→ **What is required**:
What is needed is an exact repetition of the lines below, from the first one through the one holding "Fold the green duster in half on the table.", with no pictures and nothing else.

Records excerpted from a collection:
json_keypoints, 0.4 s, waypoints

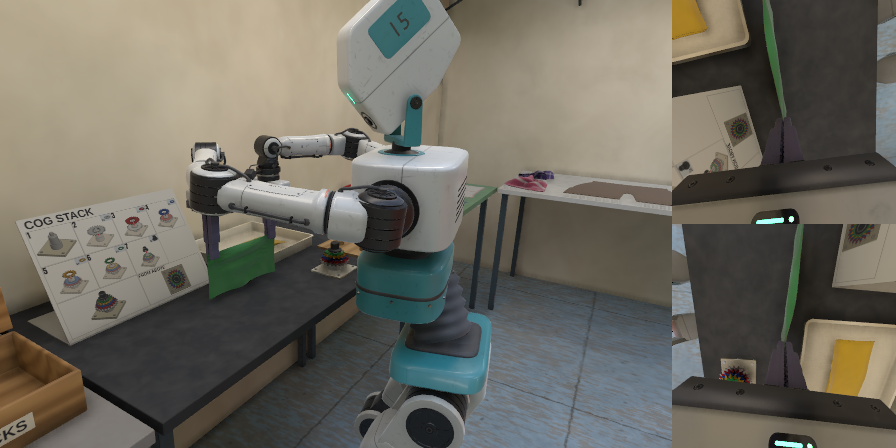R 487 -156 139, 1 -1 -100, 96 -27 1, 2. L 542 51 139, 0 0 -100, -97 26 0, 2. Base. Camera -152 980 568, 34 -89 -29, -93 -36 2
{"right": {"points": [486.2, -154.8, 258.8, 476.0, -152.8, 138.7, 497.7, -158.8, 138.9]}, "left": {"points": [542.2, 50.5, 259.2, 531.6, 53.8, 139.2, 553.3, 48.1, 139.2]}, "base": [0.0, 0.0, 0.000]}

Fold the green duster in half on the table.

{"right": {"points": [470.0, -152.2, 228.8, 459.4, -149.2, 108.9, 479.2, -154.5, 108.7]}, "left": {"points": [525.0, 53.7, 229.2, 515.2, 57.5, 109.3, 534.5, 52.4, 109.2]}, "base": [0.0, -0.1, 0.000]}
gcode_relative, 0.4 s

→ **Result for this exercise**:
json_keypoints, 0.4 s, waypoints

R 487 -156 139, 1 -1 -100, 96 -27 1, 2. L 542 51 139, 0 0 -100, -97 26 0, 2. Base. Camera -152 980 568, 34 -89 -29, -93 -36 2
{"right": {"points": [486.2, -154.8, 258.8, 476.0, -152.8, 138.7, 497.7, -158.8, 138.9]}, "left": {"points": [542.2, 50.5, 259.2, 531.6, 53.8, 139.2, 553.3, 48.1, 139.2]}, "base": [0.0, 0.0, 0.000]}

Fold the green duster in half on the table.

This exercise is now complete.